I think this calls for a photo-shoot. I’m going to need 25 rescue piglets, 10 retired hens, and AT LEAST seven goats. And a photographer! But especially the goats. They are essential to my vision!
There’s a very interesting study in this month’s Personality and Social Psychology Bulletin that we vegans may find particularly fascinating: “Don’t Mind Meat? The Denial of Mind to Animals Used for Human Consumption.” It’s all about how meat eaters cope with taking a life so they can have a hamburger. What, you don’t get the Personality and Social Psychology Bulletin? It’s OK! Thankfully, a Psychology Today blog and the University of Queensland both break the study down for us.
One part of the study asked participants (all meat eaters) to rate how willing they are to eat different animals. Then they asked them to rate the mental ability of different animals. Guess what? People were more likely to eat the animals they attributed lower mental ability to. OK, not surprised. This could just mean people eat dumber animals.

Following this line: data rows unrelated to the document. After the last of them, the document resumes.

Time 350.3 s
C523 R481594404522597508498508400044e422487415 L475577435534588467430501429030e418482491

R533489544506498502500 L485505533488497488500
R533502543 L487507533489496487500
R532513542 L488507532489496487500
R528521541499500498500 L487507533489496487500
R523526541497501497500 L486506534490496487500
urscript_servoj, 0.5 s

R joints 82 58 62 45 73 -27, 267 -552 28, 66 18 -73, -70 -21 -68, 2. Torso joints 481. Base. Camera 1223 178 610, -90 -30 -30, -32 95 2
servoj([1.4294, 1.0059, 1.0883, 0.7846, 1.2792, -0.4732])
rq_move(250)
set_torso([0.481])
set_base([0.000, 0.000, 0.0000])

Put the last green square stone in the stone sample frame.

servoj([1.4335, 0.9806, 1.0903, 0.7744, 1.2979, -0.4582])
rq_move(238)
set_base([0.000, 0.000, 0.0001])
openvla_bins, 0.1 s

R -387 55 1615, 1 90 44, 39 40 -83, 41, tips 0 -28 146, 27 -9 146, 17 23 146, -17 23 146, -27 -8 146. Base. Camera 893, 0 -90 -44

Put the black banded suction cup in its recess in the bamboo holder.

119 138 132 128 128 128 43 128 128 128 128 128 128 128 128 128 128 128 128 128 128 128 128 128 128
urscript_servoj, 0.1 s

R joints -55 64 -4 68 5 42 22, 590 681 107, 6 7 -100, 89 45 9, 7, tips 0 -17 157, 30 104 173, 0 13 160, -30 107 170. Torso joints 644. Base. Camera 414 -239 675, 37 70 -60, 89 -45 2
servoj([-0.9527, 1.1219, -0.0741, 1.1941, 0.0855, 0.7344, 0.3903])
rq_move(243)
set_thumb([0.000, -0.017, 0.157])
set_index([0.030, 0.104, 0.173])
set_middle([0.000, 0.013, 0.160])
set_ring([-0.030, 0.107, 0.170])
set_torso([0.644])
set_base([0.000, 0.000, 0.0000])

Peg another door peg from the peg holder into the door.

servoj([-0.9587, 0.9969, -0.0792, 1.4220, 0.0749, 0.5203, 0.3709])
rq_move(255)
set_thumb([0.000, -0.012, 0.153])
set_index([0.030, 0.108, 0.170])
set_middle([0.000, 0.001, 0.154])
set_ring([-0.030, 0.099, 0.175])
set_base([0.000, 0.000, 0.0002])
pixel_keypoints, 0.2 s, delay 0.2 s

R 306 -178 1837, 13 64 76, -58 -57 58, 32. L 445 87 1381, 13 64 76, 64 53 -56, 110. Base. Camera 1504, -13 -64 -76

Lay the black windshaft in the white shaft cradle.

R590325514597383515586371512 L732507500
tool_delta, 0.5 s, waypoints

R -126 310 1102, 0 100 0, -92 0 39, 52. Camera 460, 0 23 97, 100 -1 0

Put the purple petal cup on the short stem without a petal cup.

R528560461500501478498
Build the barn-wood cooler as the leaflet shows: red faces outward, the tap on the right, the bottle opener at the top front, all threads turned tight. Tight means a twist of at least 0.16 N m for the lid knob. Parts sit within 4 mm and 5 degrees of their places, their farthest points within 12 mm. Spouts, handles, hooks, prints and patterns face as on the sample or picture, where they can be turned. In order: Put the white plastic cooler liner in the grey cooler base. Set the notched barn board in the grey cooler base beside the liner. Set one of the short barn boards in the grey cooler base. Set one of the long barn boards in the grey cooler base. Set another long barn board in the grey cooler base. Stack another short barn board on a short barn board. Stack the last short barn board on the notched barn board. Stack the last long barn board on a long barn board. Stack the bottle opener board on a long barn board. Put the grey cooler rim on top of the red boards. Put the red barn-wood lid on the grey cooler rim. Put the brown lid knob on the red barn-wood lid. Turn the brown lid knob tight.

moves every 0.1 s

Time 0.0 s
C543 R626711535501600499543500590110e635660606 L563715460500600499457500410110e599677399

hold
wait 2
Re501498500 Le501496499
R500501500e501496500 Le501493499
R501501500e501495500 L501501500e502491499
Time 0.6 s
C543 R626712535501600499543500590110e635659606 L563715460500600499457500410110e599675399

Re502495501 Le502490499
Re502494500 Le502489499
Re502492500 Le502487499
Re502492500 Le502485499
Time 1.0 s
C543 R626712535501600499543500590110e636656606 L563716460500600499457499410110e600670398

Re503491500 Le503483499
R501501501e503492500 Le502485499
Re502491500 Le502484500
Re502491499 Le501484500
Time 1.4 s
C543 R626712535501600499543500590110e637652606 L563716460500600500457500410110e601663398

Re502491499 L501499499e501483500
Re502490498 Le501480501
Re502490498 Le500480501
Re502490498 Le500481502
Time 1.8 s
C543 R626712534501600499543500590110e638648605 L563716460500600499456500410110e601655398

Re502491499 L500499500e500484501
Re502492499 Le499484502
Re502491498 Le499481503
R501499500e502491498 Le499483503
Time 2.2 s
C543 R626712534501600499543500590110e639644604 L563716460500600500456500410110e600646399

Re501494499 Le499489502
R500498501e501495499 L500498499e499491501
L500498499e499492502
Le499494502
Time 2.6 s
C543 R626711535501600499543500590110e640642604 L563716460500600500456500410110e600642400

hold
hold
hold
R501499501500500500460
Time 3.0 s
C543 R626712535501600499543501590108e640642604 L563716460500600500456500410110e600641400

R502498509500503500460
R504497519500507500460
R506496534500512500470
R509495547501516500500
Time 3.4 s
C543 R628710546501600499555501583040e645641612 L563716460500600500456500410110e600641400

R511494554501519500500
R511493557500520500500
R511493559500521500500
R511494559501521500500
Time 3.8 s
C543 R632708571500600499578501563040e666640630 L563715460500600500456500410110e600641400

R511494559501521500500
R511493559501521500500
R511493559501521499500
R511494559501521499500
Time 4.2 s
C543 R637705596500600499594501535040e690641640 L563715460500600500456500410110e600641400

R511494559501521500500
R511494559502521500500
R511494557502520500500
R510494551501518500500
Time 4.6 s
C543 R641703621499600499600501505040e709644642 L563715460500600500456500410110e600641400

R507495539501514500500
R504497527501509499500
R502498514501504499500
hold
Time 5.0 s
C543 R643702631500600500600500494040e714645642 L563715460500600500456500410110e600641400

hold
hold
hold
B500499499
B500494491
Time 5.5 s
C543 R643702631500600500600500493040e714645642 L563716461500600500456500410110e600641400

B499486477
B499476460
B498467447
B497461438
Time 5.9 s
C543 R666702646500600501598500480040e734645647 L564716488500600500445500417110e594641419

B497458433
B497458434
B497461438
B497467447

The next study asked people to picture cows and sheep. People who pictured them living in happy sunny fields rated the mental abilities of the animals higher than those who specifically thought of the cows and sheep being raised as food. Now we are getting somewhere!
Still another study asked these meat eaters to write about the process of raising and killing animals for food. They were all told there would be a food sampling after they finished writing. Half the people were told they’d be served fruit and half the people were told they’d be served beef and lamb. Before they ate, the participants were asked to rate the mental abilities of cows and sheep. Now, get a load of this!: The people that were expecting to eat meat rated the mental abilities of cows and sheep much lower than the people that knew they were going to eat fruit. Say whaaat?!
The abstract summarizes the implications nicely:
Many people like eating meat, but most are reluctant to harm things that have minds. The current three studies show that this dissonance motivates people to deny minds to animals. Study 1 demonstrates that animals considered appropriate for human consumption are ascribed diminished mental capacities. Study 2 shows that meat eaters are motivated to deny minds to food animals when they are reminded of the link between meat and animal suffering. Finally, Study 3 provides direct support for our dissonance hypothesis, showing that expectations regarding the immediate consumption of meat increase mind denial. Moreover, this mind denial in turn reduces negative affect associated with dissonance.
So, how wacky are meat eaters?! They don’t even know they do this! Wacky meat eaters. I wonder if people who don’t eat meat get any mental benefit because they don’t have to reconcile this dissonance. Know what I mean? Like maybe we save mental energy and can focus that energy on additional intellectual endeavors. Hold up, I think we just figured out why I’m such a Super Genius!